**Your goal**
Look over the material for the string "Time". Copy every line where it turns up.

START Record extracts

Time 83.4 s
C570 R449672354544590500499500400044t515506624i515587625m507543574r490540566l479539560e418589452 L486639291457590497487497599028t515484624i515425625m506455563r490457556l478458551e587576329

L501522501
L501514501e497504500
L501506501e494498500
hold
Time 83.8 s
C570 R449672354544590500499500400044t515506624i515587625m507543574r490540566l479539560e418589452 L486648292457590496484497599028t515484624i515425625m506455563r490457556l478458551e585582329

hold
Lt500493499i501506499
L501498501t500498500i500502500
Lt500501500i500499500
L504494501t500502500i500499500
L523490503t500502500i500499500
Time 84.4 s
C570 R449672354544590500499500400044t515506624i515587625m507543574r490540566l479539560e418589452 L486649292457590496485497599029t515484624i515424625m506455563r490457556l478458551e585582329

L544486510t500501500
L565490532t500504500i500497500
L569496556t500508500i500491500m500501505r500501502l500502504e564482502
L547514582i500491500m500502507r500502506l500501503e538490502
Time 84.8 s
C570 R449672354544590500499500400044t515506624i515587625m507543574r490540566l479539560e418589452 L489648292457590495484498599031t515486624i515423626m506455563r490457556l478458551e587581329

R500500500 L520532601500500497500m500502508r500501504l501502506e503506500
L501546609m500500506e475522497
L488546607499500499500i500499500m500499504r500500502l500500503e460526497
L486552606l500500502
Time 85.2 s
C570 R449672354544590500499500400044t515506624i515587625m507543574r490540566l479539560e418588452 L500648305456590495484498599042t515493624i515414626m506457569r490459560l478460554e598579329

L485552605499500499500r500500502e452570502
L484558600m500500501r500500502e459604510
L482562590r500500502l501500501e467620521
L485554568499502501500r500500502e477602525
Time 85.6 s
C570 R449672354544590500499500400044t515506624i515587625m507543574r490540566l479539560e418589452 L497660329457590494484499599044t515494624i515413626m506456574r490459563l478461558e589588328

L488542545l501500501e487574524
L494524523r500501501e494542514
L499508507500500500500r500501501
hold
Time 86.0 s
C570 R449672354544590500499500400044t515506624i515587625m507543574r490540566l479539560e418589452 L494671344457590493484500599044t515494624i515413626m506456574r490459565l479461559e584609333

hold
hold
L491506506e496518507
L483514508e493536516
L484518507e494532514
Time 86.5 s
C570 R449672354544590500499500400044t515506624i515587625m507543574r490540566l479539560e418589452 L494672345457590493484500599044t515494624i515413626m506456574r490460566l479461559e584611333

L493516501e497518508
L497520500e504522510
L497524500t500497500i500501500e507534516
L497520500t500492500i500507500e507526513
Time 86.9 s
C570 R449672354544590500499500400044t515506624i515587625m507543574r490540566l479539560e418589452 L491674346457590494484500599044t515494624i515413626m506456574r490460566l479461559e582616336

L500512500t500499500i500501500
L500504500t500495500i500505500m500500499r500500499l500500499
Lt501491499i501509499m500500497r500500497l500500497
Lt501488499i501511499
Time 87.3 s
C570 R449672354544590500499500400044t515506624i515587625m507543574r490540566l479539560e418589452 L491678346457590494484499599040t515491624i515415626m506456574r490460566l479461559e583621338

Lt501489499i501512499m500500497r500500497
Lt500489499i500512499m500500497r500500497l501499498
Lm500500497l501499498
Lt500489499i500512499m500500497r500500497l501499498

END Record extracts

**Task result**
Time 83.4 s
Time 83.8 s
Time 84.4 s
Time 84.8 s
Time 85.2 s
Time 85.6 s
Time 86.0 s
Time 86.5 s
Time 86.9 s
Time 87.3 s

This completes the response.